Олифант подумал о своем друге, лорде Энгельсе; непостижимо, как это блестящий текстильный магнат мог связаться – хоть бы и косвенно – с людьми подобного сорта. Маркс исключил Крите из так называемого Центрального комитета Коммуны, – а Северный союз назначил премию за его поимку. У Крите не было ни гроша за душой; он достал документ на чужое имя и отплыл третьим классом из Бостона с женой и дочкой, чтобы присоединиться к тысячам американских беженцев, мыкавшим горе в Лондоне.
– Так эти актриски из Бауэри...
– Да? – подался вперед Олифант.
– В партии много фракций...
– Договаривайте, договаривайте.
– Анархисты, выдающие себя за коммунистов, феминистки, последователи самых разных ошибочных учений, тайные ячейки, неподконтрольные Манхэттену...
– Понимаю, – кивнул Олифант, думая о кипах желтых распечаток с показаниями Уильяма Коллинза.
* * *
Снова пешком и снова – окольным путем Олифант прошел Сохо до Комптон-стрит и остановился у входа в трактир “Красный кабан”.
“АЗАРТНЫЙ ДЖЕНТЛЬМЕН, – сообщала ему большая афиша, – стойкий сторонник уничтожения этих паразитов презентует ЗОЛОТЫЕ ЧАСЫ С РЕПЕТИРОМ СОБАКЕ-ПОБЕДИТЕЛЬНИЦЕ весом менее 13 3/4 фунта”. Чуть пониже висела раскрашенная деревянная вывеска: “Всегда в наличии крысы для джентльменов, желающих опробовать своих собак”.
Толкнув дверь, он окунулся в смесь табачного дыма, испарений горячего джина и острой звериной вони.
Длинный, с низким потолком бар был переполнен людьми всех слоев общества, многие держали под мышкой собак – бульдогов, скайтерьеров, коричневых английских терьеров; на грубооштукатуренных стенах висели связки кожаных ошейников.

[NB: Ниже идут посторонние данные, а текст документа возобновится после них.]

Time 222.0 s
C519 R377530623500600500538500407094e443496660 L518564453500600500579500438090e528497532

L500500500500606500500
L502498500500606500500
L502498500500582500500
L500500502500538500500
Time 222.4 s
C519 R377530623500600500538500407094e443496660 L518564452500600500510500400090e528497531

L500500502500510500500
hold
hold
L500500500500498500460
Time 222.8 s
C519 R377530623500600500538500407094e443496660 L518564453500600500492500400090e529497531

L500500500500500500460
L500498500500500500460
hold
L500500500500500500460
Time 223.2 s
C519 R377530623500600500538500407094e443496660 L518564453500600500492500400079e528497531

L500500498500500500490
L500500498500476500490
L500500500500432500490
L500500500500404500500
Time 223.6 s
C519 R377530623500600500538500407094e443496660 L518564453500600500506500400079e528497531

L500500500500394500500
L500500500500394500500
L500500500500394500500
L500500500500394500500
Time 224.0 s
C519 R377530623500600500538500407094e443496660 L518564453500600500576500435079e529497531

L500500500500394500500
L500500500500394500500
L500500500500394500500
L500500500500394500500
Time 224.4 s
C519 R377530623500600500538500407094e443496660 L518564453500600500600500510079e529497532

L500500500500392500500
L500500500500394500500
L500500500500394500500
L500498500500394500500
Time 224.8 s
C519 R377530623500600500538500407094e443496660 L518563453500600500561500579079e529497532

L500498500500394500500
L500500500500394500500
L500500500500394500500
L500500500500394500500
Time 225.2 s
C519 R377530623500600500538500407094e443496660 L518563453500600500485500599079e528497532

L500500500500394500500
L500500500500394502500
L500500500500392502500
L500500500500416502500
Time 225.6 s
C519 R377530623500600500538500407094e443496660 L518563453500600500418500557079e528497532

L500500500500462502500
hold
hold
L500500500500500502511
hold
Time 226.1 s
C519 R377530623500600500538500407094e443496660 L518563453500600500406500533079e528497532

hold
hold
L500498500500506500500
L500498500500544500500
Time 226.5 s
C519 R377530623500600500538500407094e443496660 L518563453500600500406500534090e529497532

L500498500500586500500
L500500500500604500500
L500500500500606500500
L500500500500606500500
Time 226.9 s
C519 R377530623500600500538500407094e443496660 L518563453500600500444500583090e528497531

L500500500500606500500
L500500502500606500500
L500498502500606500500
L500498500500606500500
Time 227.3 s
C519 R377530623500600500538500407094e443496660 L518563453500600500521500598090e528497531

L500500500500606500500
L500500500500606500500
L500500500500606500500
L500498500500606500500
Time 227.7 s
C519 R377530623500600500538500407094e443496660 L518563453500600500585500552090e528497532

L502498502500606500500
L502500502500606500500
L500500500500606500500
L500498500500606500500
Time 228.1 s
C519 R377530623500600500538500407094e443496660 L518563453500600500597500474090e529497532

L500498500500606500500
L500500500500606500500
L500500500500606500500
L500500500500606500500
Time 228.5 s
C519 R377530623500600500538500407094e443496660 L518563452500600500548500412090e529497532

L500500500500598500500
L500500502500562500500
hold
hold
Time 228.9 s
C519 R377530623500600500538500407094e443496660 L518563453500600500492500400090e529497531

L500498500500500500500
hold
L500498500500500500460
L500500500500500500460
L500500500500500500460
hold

– Вы прибыли в кэбе, сэр? – спросил подошедший Фрейзер.
– Пешком, у меня была встреча.
– Эй, там! – крикнул бармен. – Не загораживайте стойку!
Началось общее движение в сторону зала, где юный официант выкрикивал: “Делайте ваши заказы, джентльмены!” Сопровождаемый Фрейзером, Олифант последовал за толпой господ-игроков. Над камином в застекленных ящиках красовались головы животных, прославившихся в былые дни. Олифант обратил внимание на голову бультерьера с непомерно выпученными стеклянными глазами.
– Видок – словно ее придушили, – заметил он, указывая на ящик Фрейзеру.
– Попортили при набивке, сэр, – отозвался официант, блондинистый юнец в засаленном полосатом фартуке. – А ведь какая была сучка, высший класс! Я видел, как она душила по двадцать штук за один заход, хотя в конце концов они ее сделали. Канализационные крысы, они же заразные, мы каждой собаке после каждого боя полощем пасть мятной водой, но все равно язвы появляются и на небе и на деснах.